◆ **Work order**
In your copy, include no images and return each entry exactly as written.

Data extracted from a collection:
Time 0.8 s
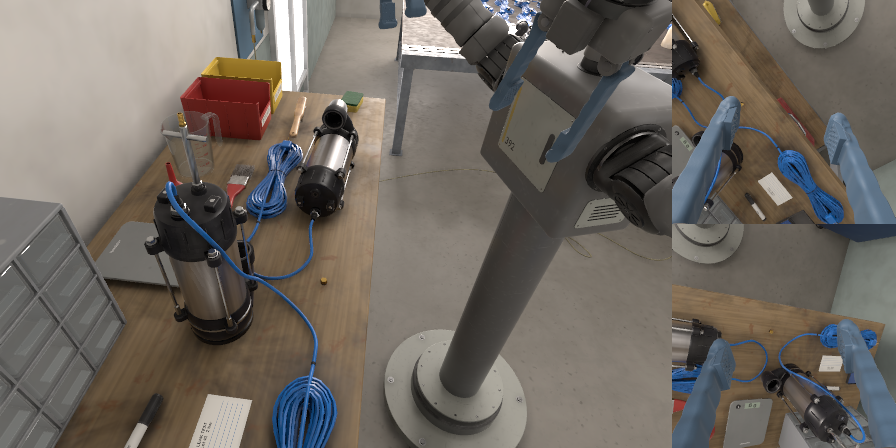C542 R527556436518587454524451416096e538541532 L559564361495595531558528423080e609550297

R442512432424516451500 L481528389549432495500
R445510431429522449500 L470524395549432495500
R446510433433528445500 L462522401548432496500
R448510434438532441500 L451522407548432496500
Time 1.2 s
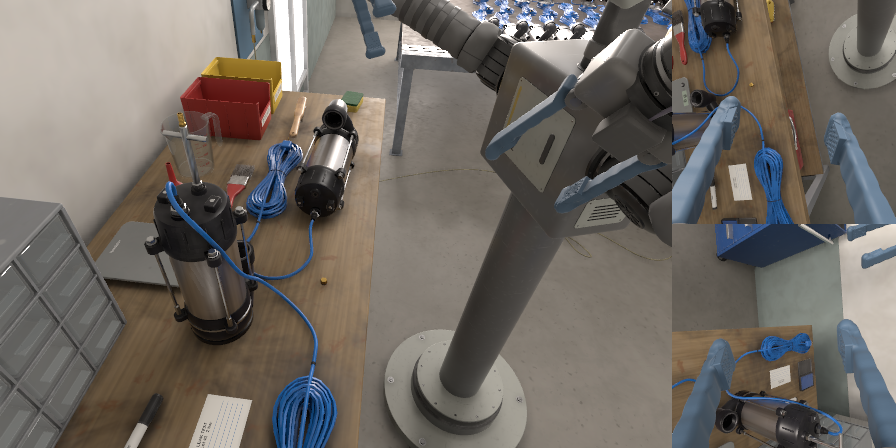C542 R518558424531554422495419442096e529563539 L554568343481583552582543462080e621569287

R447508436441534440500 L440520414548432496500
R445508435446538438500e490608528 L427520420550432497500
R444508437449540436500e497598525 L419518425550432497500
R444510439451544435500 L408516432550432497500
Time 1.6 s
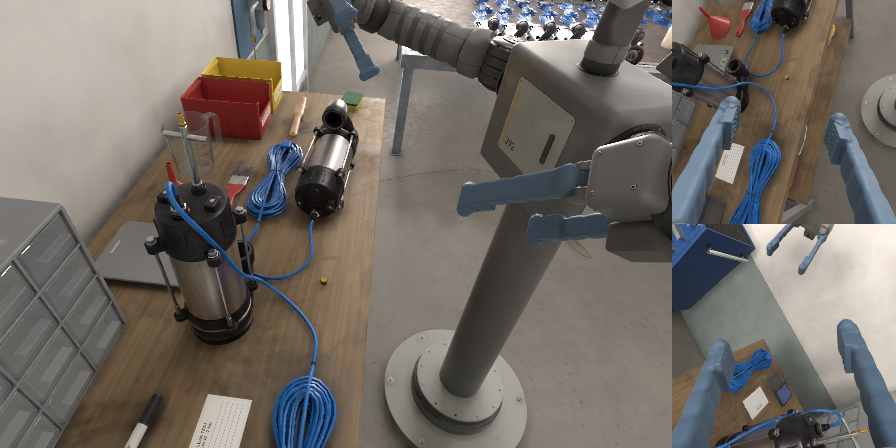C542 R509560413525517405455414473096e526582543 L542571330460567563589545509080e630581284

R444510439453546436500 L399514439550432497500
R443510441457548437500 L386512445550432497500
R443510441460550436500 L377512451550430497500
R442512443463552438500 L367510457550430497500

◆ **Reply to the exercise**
Time 0.8 s
C542 R527556436518587454524451416096e538541532 L559564361495595531558528423080e609550297

R442512432424516451500 L481528389549432495500
R445510431429522449500 L470524395549432495500
R446510433433528445500 L462522401548432496500
R448510434438532441500 L451522407548432496500
Time 1.2 s
C542 R518558424531554422495419442096e529563539 L554568343481583552582543462080e621569287

R447508436441534440500 L440520414548432496500
R445508435446538438500e490608528 L427520420550432497500
R444508437449540436500e497598525 L419518425550432497500
R444510439451544435500 L408516432550432497500
Time 1.6 s
C542 R509560413525517405455414473096e526582543 L542571330460567563589545509080e630581284

R444510439453546436500 L399514439550432497500
R443510441457548437500 L386512445550432497500
R443510441460550436500 L377512451550430497500
R442512443463552438500 L367510457550430497500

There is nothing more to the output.